According to Garry Leech, writing in the New York-based Colombia Journal:
The para-politics scandal has its roots in allegations made following the March 2006 congressional and municipal elections that paramilitary leaders had worked closely with right-wing pro-Uribe candidates in northern Colombia to ensure their victory at the polls. The scandal escalated dramatically following the seizure of a laptop belonging to [United Self-Defense Forces of Colombia] AUC commander Rodrigo Tovar, also known as "Jorge 40." The laptop was not delivered to authorities as part of the demobilization process; it was discovered in the possession of Tovar’s right-hand man when he was arrested in early 2006.
According to Colombia's attorney general's office, the laptop contained evidence that unemployed peasants in northern Colombia were paid to impersonate paramilitary fighters and to participate in the demobilization process while real paramilitaries continued committing crimes. These crimes, according to information on the laptop, included the killing of 558 individuals in just one region of northern Colombia during the cease-fire. The laptop also contained evidence of paramilitary links to local and national politicians as well as to state security forces. It is the information found on Tovar's laptop that spawned the para-politics investigation, not confessions or evidence obtained under the Justice and Peace Law.
It has long been known that the CIA and related U.S. intelligence agencies have utilized narcotraffickers and far-right paramilitary gangs as intelligence assets and "special warfare groups," particularly when the Agency and their local allies targeted left-wing political forces for extermination.
In Argentina for example, during the "dirty war" that followed the 1976 neofascist coup d'etat by the Argentine military, the CIA directly collaborated with Propaganda Due (P2) Nazis connected with José López Rega's notorious Triple A (Argentine Anticommunist Alliance) death squad in the transcontinental snatch-and-kill program known as Operation Condor.

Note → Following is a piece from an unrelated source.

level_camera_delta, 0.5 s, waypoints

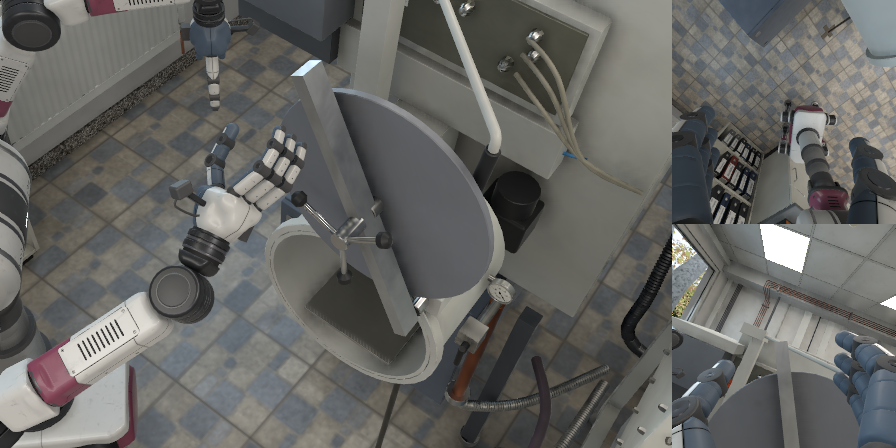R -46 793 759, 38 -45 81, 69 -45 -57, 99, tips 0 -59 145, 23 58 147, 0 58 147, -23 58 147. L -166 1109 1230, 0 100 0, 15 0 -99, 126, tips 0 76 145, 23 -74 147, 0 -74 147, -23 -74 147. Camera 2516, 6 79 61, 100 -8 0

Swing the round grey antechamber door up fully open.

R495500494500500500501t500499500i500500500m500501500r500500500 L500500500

Modeled after the CIA's Phoenix Program in Southeast Asia and NATO's European-wide Operation Gladio, Operation Condor was a cross-border alliance amongst the military elites of Argentina, Bolivia, Brazil, Chile, Colombia, Paraguay, Peru and Uruguay. Its reach was global and Condor operatives carried out murders, bombings and "disappearances" of tens of thousands of left-wing activists deemed "terrorists."
According to researcher John Dinges CIA and U.S. military support for Condor extended far beyond casual contact amongst "sister" agencies.
FBI Agent [Robert] Scherrer said he learned that the CIA provided [Chilean intelligence agency] DINA with the computer systems and training that he presumed were used in the Condor data bank. ... The intelligence services were to communicate by telex and by a continent-wide radio network -- infrastructure elements that were also provided by the United States. The telex system was given the name "Condortel" ... A powerful military radio network provided by the U.S. military, whose central transmitter was located in the Panama Canal Zone, was also used for Condor communications. ... There were no restrictions, however, on the use of the radio transmitters by the Latin American military, and that ... intelligence agencies would have access to the system and with simple codes could have used it as the infrastructure for a continent-wide communications system. (The Condor Years, New York: The New Press, 2004, pp. 121, 122, 123)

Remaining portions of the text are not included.